I created a new Bio7 example which demonstrates how to classify an image with Bio7, ImageJ and R.
For the classification I used the “randomForest” R package and an image example of ImageJ so you can reproduce the example quite easily. I made the example script as easy as possible and trained the classifier with 64 trees by default (see literature below). Not shown in the video is the procedure to control the prediction of the trained classifier with test data. You can find a simple script in the repository, too, which uses a method of the powerful ‘caret’ package.

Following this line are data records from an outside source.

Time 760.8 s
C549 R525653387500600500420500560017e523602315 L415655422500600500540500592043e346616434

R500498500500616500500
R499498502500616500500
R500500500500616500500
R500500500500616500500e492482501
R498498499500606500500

If you have some recommendations of how to effectively use a decent classifier for image classification (e.g., which classifier is well suited for images, which tuning parameters are useful in this context, which additional signatures could be used, etc.) I would be happy to hear.
Fernández-Delgado, M., Cernadas, E., Barro, S. & Amorim, D. Do we Need Hundreds of Classifiers to Solve Real World Classification Problems? Journal of Machine Learning Research 15, 3133–3181 (2014).
Oshiro, T. M., Perez, P. S. & Baranauskas, J. A. in Machine Learning and Data Mining in Pattern Recognition (ed. Perner, P.) 154–168 (Springer Berlin Heidelberg, 2012).
2 thoughts on “Supervised Image Classification With Bio7, R And ImageJ”
This is quite excellent! Both in demonstrating the technique and the tools. Is there a way to scale it up? What if you need to classify 100,000 images?
well there are some options to do that. ImageJ for example has plenty of tools to load images and I already demonstrated how to load, edit and statistically analyze an image stack or an image folder without to run out of RAM. With the ImageJ2 API (important parts will be available in the next release) it will be also possible to load chunks of multidimensional data and then classify the chunks in R with a back transfer to ImageJ.
Another easy to use option for huge sized images is to use the raster library of R with a default training set as demonstrated in the video (made with ImageJ).
To speed up the classification process of a huge amount of images an Rserve cluster could also be created.
Several remote R connections could be established and then the image data could be sent for classification to the R instances.
I heard that the developer of Rserve mentioned that his team runs a cluster of 1000 Rserve instances without a problem.